Julia / Conda / Linux

Hello all,

I’m curious what Julia/Linux users have found the best approach to dividing package responsibilities between their distro and Conda.

Conda is pretty great in some ways, but it can be painfully slow, and can be a little weird about downgrading packages with no explanation.

If I were just using Julia, I would probably have my distro (“Arch-like” Manjaro) do what it can, then Pkg, and (mini)conda for anything missing. In this case I’d see no reason to let Conda near Jupyter, for example. But I do need to use Python a lot for work, and Conda doesn’t seem too great about finding things that are already installed. And there are a few Julia packages that seem to need (or at least strongly encourage) using Conda.

I’d love to find a strategy for what-to-install-from-where that’s relatively simple, without excessive Conda bloat. What have you found to work well?

My preference is to not use Conda at all, I have a local installation of python available on arch linux, so no Conda is needed for me.

ENV["PYTHON"] = "python"

When found, Conda is bypassed.

Also, part of my reasons for creating my package Reduce.jl was to stop relying on Conda for symbolic computations on CI tests.

6 Likes

Is that documented somewhere?

Yep, I feel your pain (I use macOS and Arch Linux). I am always scared when installing some Julia packages and see Conda in the dependency list. At that point I feel like I totally lost control of the dependencies and have no idea what’s installed and used behind the scenes. Especially the Python stuff like jupyter/pycall/pyplot.

However, I confirm that setting ENV["PYTHON"] = "python" usually works. I however found myself in situations where this was pretty sure not the case. No idea about other stuff though…

2 Likes

Me too. When I see a Conda dependency I either do not install the package or follow it with extra attention. Adding extra 2 or 3 Gigs is no joy.
(Also have ENV["PYTHON"] = ...)

2 Likes

I feel the pain, too. There is a PR update conda executable location for Linux/macOS by Quar · Pull Request #146 · JuliaPy/Conda.jl · GitHub for adding more control for the conda environment and conda executable you use for Conda.jl.

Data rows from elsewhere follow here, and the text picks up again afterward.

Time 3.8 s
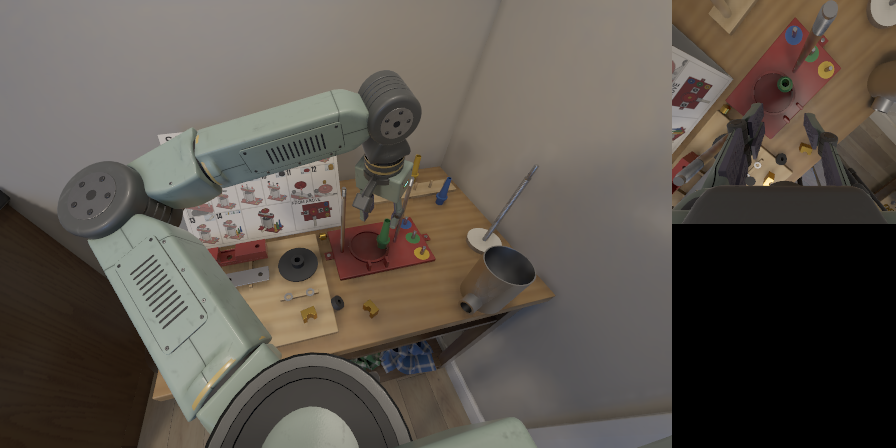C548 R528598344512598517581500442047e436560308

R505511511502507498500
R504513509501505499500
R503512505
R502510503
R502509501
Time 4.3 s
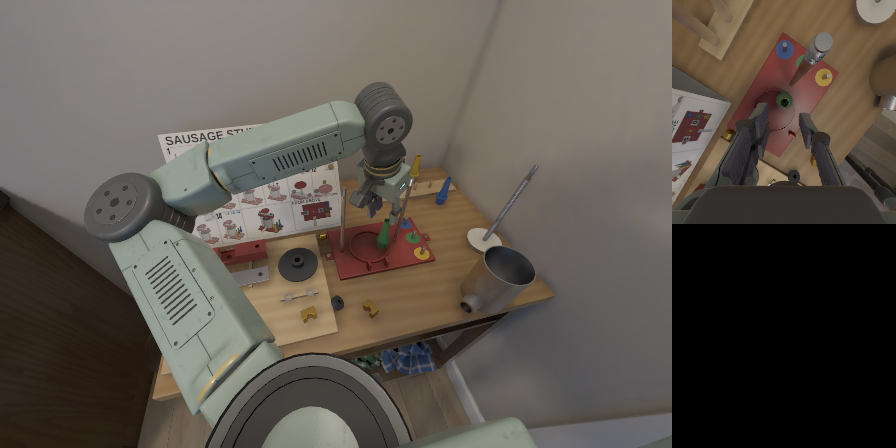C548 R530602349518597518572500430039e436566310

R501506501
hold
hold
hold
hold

I also created a RFC PR RFC: Add an API to safely add conda packages by tkf · Pull Request #613 · JuliaPy/PyCall.jl · GitHub to make installation of Python packages via Conda.jl more “static” and predictable. I hope those changes would reduce some parts of the pain.

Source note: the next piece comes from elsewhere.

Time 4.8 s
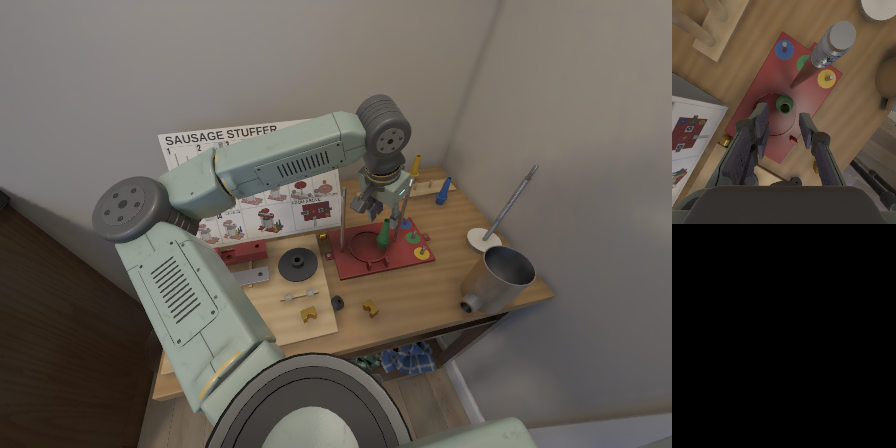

I create a virtual environment using virtualenv dedicated to PyCall.jl (venv should work too). This way, installing Python packages using pip is quite easy and safe. You can also use different Python virtual environments for different project: GitHub - JuliaPy/PyCall.jl: Package to call Python functions from the Julia language. This is handy if you want to control Python packages and their versions for each project.

3 Likes

This is the default on Linux, so I don’t see why you would have needed this.

See also the PyCall installation documentation. PyCall can work with any Python installation on your system. On Mac and Windows, it defaults to using Conda.jl to install its own Python distro. If you set ENV["PYTHON"] when building PyCall it will use the Python of your choice — you only have to do this once, and it will remember.

Many (not all) of the packages that use Conda are doing so in order to install Python packages for use with PyCall. So if you configure PyCall to use a different python, then dependent packages will also not use Conda.

Conda.jl doesn’t use anything that is already installed — the whole point is for it to install a self-contained Python distribution. (Trying to half use its own Python packages and half use some installed independently somewhere is a recipe for continual breakage.) If you are comfortable managing your own Python installation and handling installation of packages, you can tell PyCall to use that instead of Conda.

5 Likes

Could it be that you did not have all of the required python dependencies locally?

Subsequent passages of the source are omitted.